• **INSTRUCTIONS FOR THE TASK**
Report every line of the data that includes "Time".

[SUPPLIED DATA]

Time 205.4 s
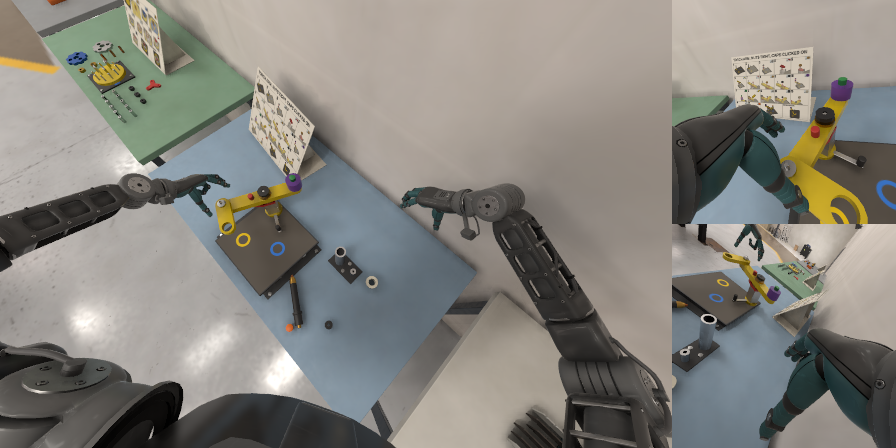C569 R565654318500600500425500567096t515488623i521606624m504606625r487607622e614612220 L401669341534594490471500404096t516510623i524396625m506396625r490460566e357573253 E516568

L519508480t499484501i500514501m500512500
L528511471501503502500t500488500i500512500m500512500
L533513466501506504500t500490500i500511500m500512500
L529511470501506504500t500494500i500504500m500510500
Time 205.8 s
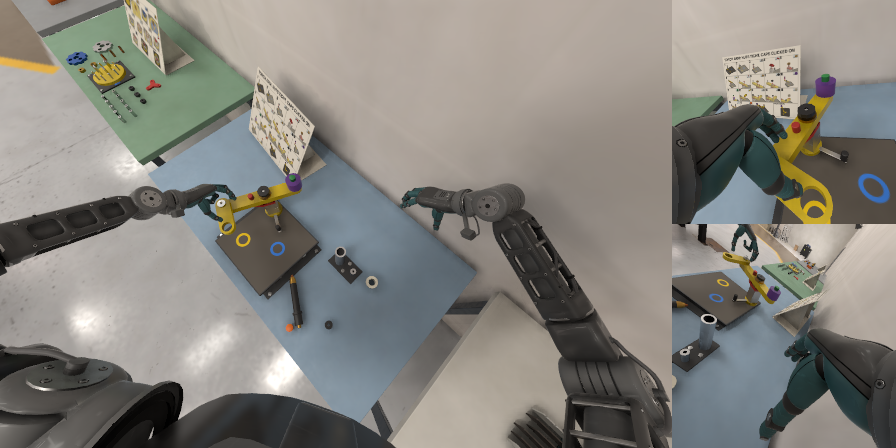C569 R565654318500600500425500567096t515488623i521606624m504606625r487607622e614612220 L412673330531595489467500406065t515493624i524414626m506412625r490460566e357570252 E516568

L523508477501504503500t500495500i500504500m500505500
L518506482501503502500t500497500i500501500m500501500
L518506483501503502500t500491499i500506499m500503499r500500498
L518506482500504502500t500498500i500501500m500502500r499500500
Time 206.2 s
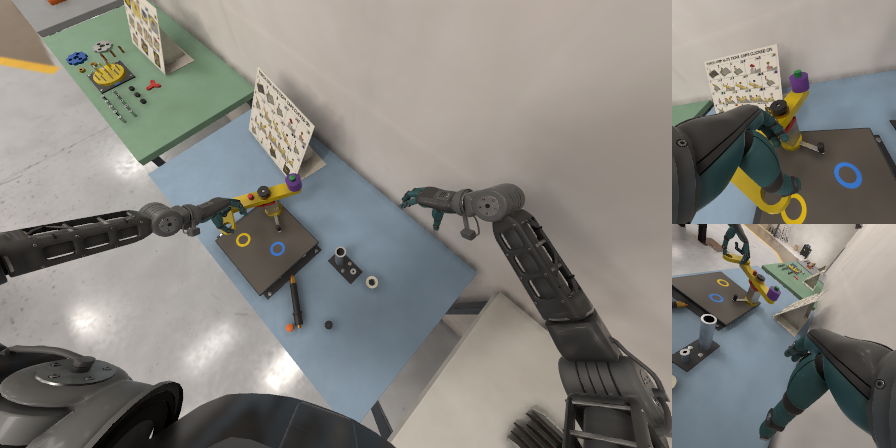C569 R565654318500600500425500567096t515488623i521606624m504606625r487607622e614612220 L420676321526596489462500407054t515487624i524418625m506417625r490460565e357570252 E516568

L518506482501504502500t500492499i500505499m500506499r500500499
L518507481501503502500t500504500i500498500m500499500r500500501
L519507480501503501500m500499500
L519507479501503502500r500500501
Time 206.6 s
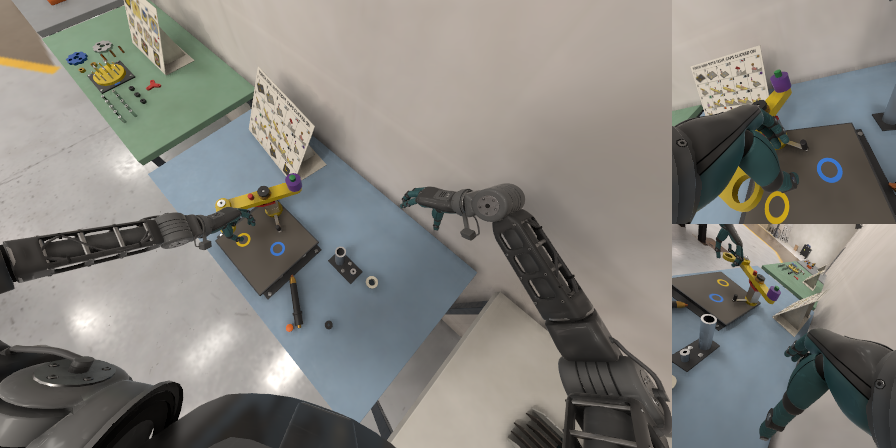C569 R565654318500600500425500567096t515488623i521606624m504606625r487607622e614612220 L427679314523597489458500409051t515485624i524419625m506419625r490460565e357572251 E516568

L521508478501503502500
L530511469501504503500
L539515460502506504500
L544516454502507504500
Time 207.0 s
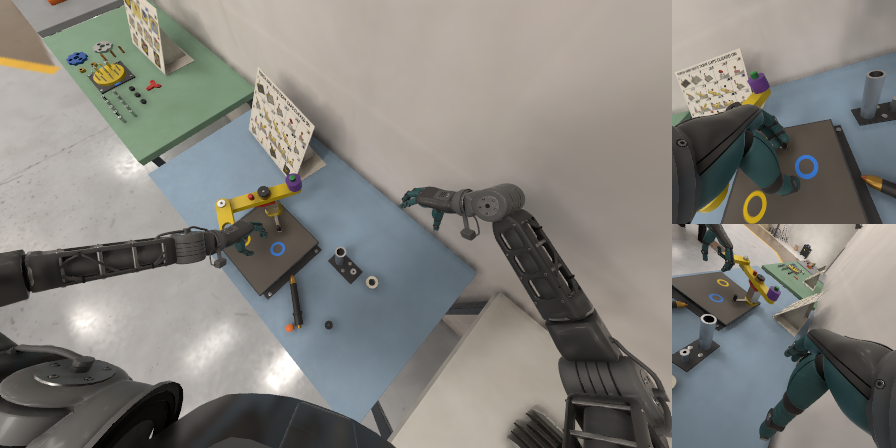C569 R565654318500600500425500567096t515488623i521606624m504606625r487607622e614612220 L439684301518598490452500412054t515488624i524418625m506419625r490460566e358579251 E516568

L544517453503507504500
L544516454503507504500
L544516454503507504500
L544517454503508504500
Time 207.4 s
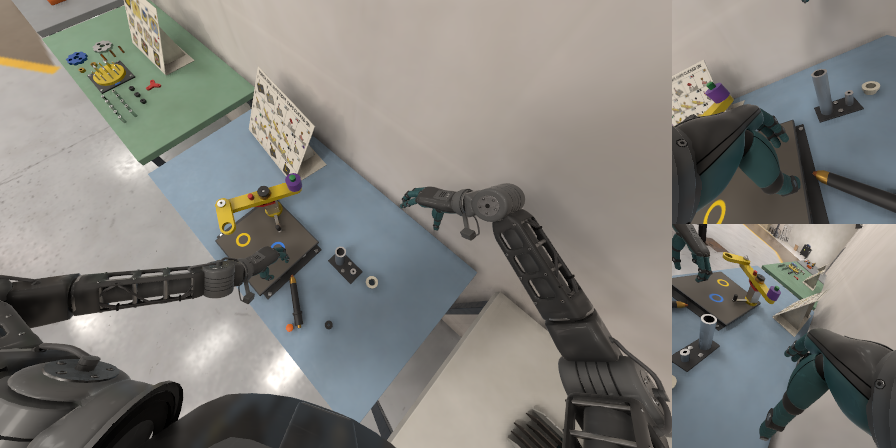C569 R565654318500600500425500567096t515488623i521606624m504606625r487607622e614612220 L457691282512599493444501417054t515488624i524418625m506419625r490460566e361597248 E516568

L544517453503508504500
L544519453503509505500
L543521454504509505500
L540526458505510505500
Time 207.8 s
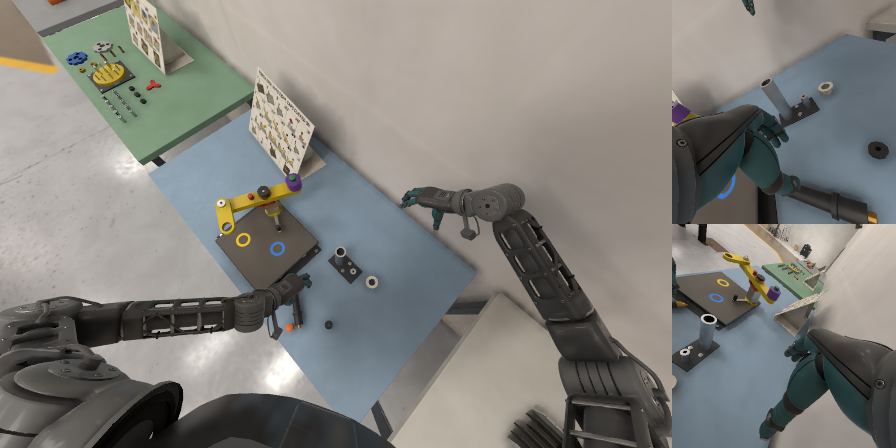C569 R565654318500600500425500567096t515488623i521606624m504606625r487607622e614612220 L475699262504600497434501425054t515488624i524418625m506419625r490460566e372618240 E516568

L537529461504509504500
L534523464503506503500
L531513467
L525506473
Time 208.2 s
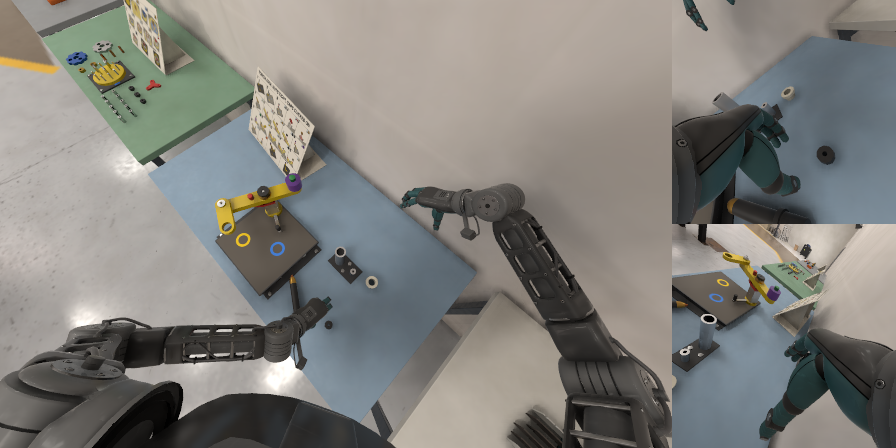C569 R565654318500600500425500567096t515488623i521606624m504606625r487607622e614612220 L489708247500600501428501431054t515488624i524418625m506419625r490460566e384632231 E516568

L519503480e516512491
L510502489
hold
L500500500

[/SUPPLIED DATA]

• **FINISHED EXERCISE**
Time 205.4 s
Time 205.8 s
Time 206.2 s
Time 206.6 s
Time 207.0 s
Time 207.4 s
Time 207.8 s
Time 208.2 s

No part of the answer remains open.